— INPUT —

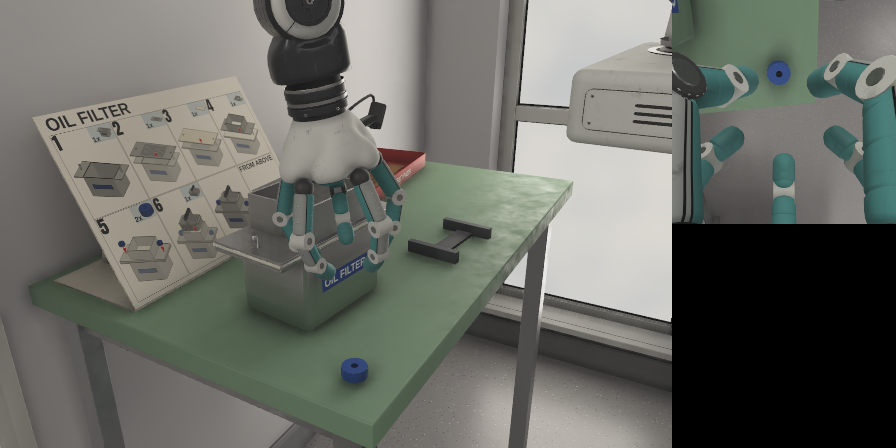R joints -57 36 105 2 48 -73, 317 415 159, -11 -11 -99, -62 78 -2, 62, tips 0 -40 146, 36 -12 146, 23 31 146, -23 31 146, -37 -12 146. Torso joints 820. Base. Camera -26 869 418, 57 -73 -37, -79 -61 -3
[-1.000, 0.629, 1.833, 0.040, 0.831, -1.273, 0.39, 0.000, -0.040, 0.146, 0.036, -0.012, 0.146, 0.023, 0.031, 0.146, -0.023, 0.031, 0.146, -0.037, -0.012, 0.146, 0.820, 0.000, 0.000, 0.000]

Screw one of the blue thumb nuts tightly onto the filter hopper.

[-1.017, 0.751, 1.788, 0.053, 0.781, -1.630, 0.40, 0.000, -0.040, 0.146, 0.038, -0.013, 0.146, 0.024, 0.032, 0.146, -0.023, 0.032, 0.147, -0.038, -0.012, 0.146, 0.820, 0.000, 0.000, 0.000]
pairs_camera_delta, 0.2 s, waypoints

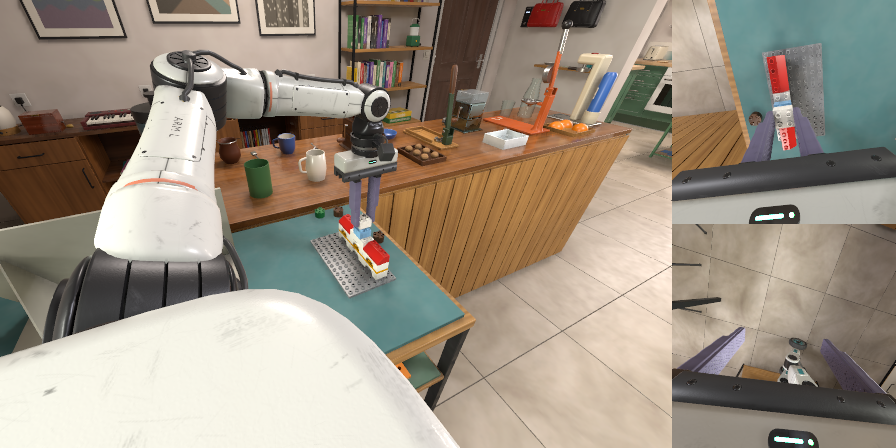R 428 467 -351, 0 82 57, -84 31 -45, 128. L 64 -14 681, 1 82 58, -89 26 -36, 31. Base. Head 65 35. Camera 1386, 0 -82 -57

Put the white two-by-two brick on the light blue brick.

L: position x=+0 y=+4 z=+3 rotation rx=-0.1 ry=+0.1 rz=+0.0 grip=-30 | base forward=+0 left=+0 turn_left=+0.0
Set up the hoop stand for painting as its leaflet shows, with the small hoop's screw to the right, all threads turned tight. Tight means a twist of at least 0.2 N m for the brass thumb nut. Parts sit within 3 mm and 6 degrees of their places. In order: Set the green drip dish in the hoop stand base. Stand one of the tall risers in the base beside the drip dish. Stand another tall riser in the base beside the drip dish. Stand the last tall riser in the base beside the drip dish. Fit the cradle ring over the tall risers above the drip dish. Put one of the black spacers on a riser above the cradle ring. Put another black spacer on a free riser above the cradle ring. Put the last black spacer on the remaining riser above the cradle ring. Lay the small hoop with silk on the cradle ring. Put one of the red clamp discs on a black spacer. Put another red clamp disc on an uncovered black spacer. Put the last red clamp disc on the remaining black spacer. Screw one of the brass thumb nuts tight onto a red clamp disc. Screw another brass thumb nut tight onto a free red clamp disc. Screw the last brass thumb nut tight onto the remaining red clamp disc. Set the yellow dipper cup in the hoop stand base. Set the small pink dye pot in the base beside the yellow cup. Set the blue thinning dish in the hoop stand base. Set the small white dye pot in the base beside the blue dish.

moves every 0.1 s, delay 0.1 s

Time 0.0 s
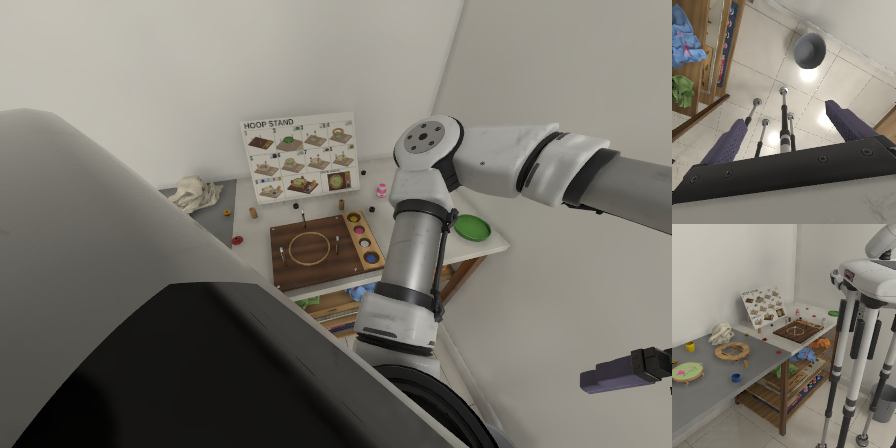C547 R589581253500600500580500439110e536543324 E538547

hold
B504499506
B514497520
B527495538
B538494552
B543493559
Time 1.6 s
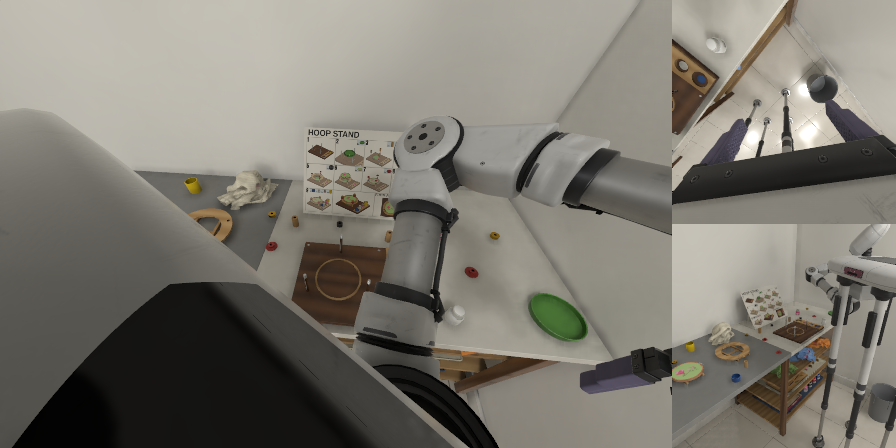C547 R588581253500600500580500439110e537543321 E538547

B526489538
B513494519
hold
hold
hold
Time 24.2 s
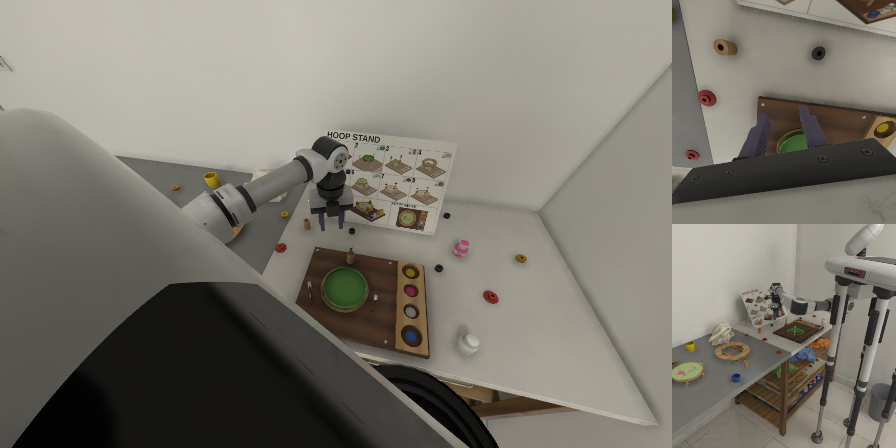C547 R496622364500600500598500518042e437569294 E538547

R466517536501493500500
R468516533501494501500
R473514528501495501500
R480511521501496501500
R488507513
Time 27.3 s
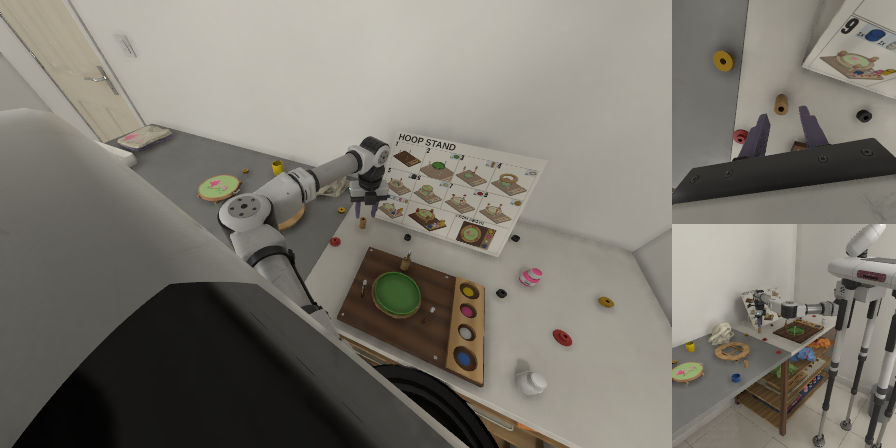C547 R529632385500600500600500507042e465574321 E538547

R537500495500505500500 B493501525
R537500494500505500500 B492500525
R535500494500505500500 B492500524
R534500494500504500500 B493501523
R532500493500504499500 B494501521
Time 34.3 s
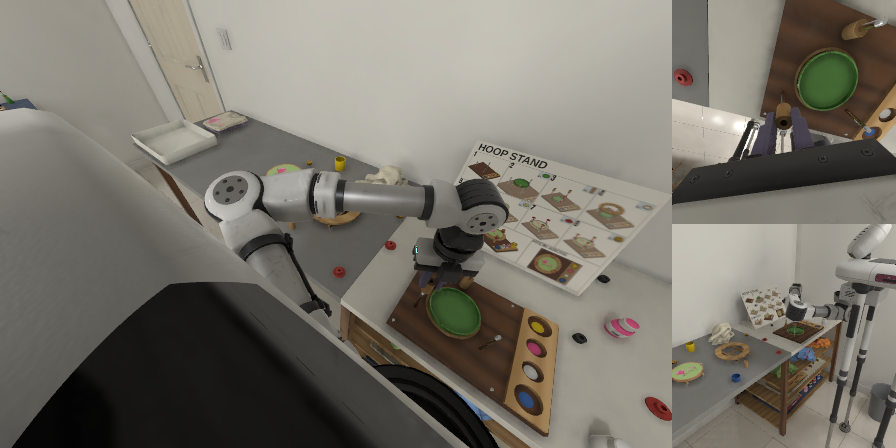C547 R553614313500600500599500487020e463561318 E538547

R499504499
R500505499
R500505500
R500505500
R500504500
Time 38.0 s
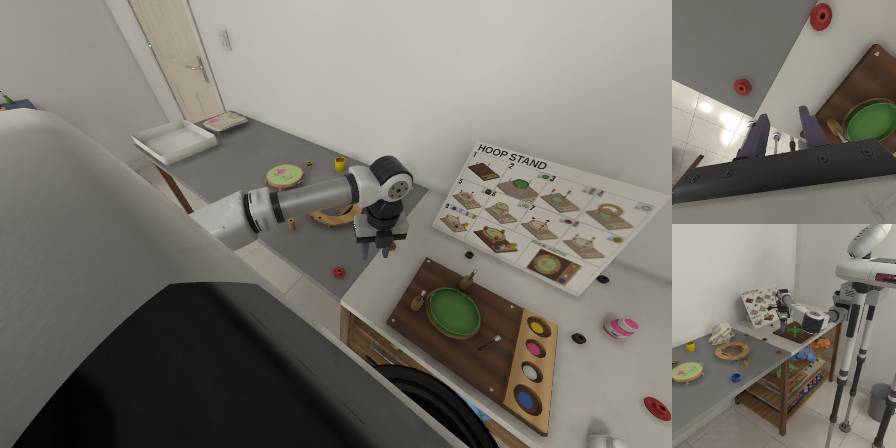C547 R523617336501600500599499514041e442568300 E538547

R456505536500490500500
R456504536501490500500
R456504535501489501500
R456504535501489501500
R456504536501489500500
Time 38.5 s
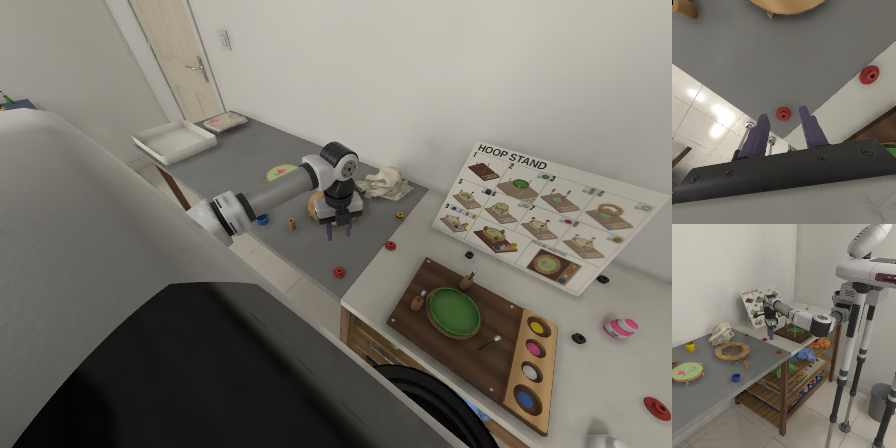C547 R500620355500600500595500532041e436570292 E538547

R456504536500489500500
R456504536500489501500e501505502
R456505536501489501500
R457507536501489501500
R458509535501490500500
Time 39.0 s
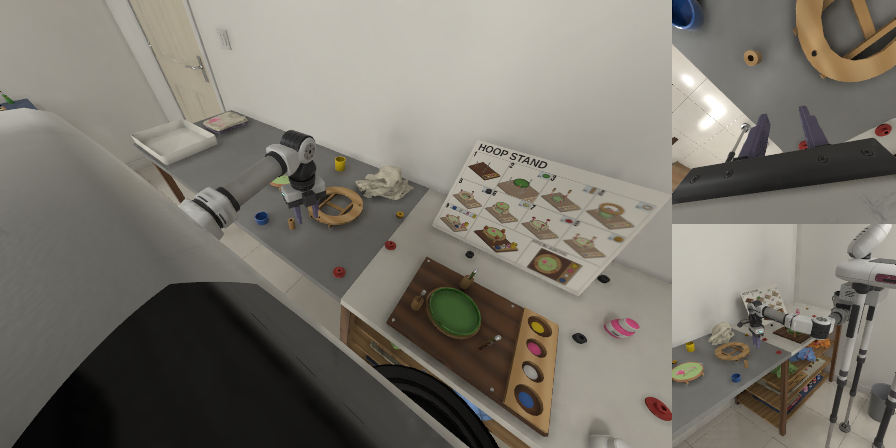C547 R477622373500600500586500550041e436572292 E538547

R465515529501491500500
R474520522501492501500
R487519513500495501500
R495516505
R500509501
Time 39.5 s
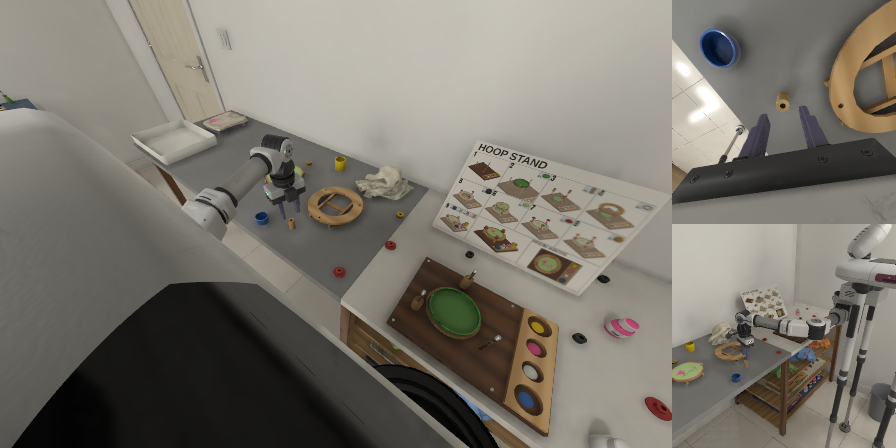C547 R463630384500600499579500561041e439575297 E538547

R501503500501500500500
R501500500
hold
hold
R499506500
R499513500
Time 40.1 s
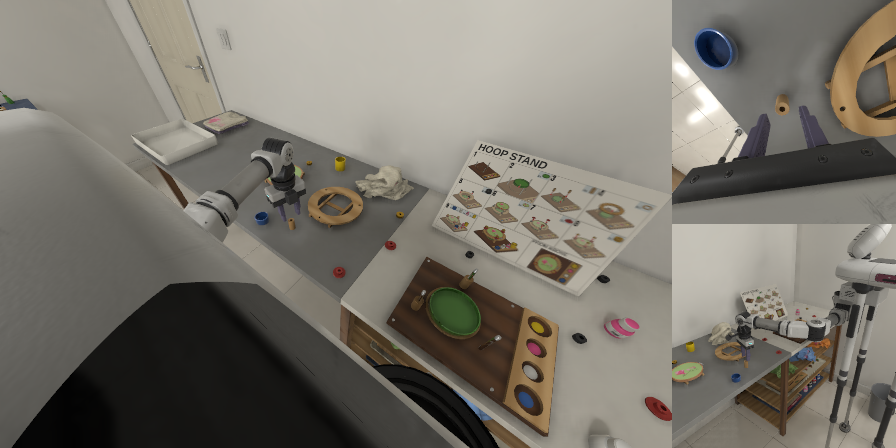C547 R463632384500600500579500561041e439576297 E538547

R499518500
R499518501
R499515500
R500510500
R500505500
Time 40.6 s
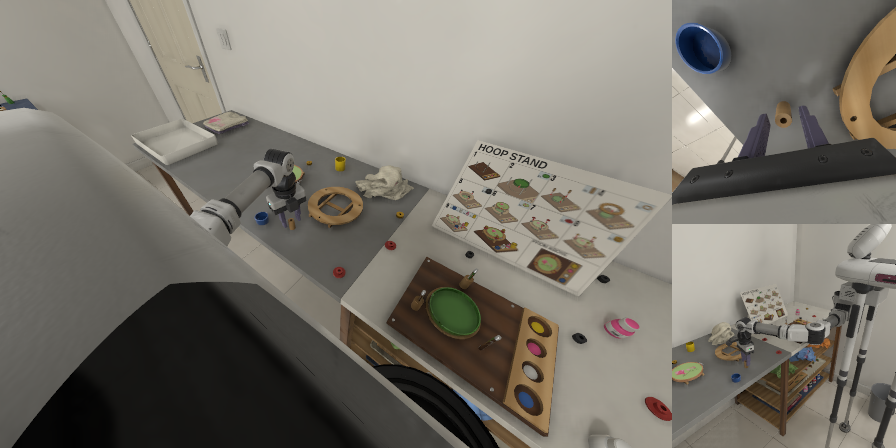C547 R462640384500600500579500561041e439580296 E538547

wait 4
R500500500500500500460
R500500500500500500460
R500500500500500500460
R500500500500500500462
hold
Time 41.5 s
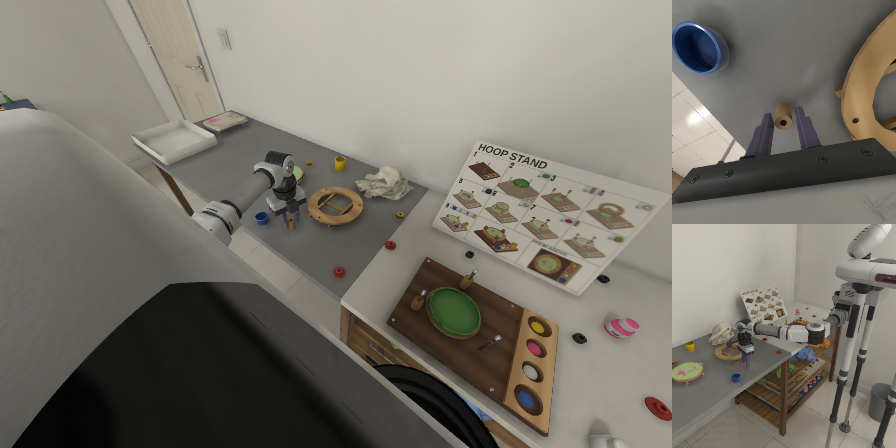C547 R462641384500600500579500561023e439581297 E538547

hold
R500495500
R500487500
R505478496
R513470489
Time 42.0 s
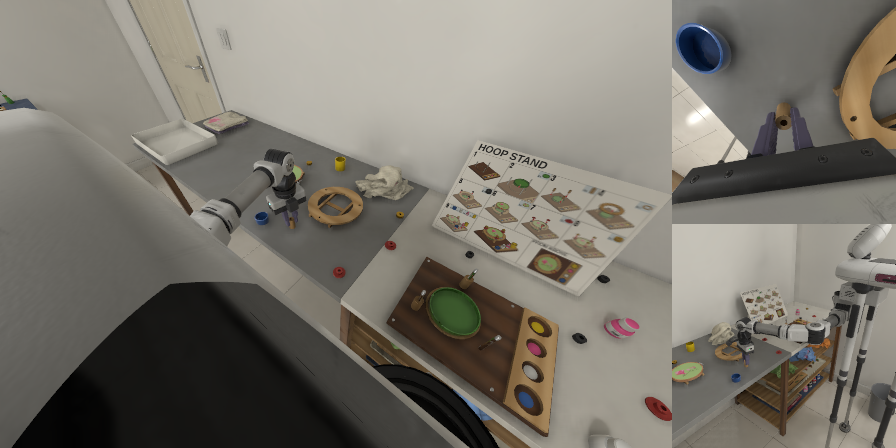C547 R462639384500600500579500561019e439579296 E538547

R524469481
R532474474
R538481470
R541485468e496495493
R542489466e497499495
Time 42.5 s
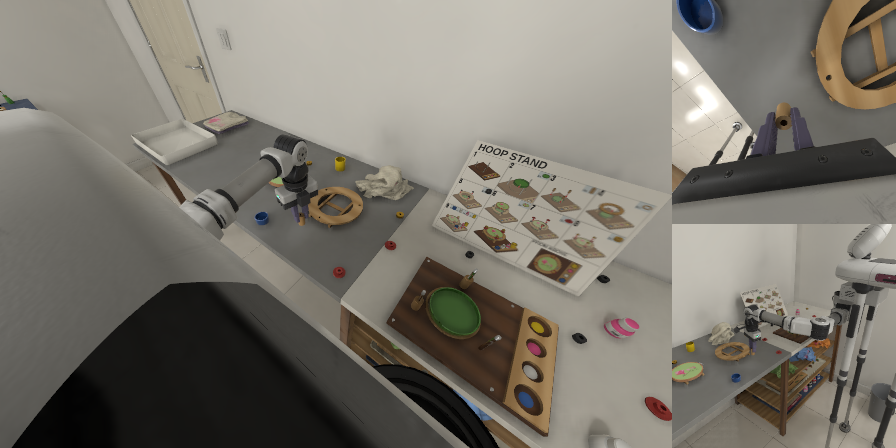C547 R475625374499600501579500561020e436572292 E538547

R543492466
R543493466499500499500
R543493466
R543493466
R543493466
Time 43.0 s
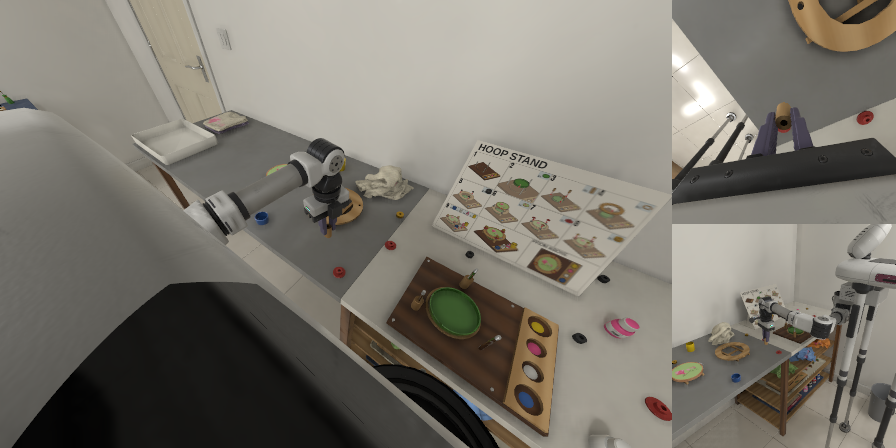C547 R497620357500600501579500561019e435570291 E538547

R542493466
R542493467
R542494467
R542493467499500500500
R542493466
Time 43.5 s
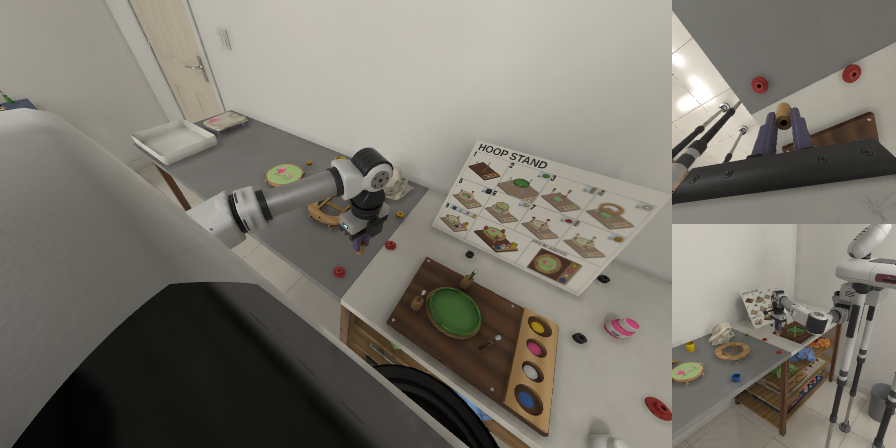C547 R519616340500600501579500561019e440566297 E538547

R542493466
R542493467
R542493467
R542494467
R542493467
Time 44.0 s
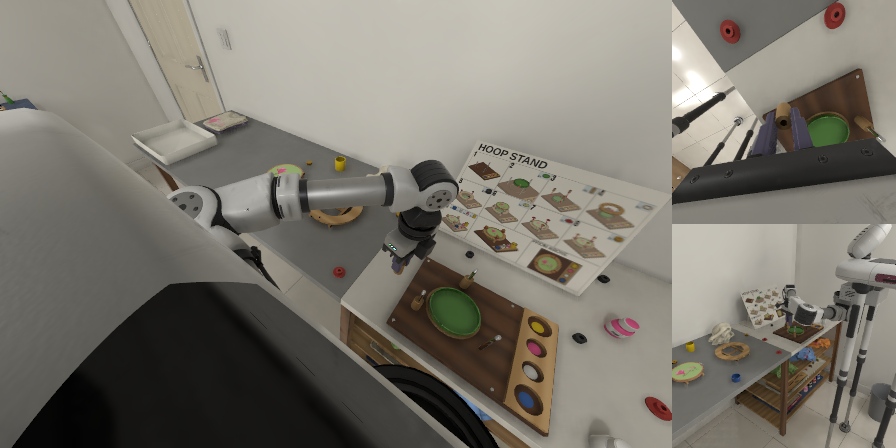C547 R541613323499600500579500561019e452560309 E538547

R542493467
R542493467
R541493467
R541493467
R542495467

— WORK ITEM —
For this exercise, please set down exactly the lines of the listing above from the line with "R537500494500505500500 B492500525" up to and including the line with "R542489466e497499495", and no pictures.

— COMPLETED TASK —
R537500494500505500500 B492500525
R535500494500505500500 B492500524
R534500494500504500500 B493501523
R532500493500504499500 B494501521
Time 34.3 s
C547 R553614313500600500599500487020e463561318 E538547

R499504499
R500505499
R500505500
R500505500
R500504500
Time 38.0 s
C547 R523617336501600500599499514041e442568300 E538547

R456505536500490500500
R456504536501490500500
R456504535501489501500
R456504535501489501500
R456504536501489500500
Time 38.5 s
C547 R500620355500600500595500532041e436570292 E538547

R456504536500489500500
R456504536500489501500e501505502
R456505536501489501500
R457507536501489501500
R458509535501490500500
Time 39.0 s
C547 R477622373500600500586500550041e436572292 E538547

R465515529501491500500
R474520522501492501500
R487519513500495501500
R495516505
R500509501
Time 39.5 s
C547 R463630384500600499579500561041e439575297 E538547

R501503500501500500500
R501500500
hold
hold
R499506500
R499513500
Time 40.1 s
C547 R463632384500600500579500561041e439576297 E538547

R499518500
R499518501
R499515500
R500510500
R500505500
Time 40.6 s
C547 R462640384500600500579500561041e439580296 E538547

wait 4
R500500500500500500460
R500500500500500500460
R500500500500500500460
R500500500500500500462
hold
Time 41.5 s
C547 R462641384500600500579500561023e439581297 E538547

hold
R500495500
R500487500
R505478496
R513470489
Time 42.0 s
C547 R462639384500600500579500561019e439579296 E538547

R524469481
R532474474
R538481470
R541485468e496495493
R542489466e497499495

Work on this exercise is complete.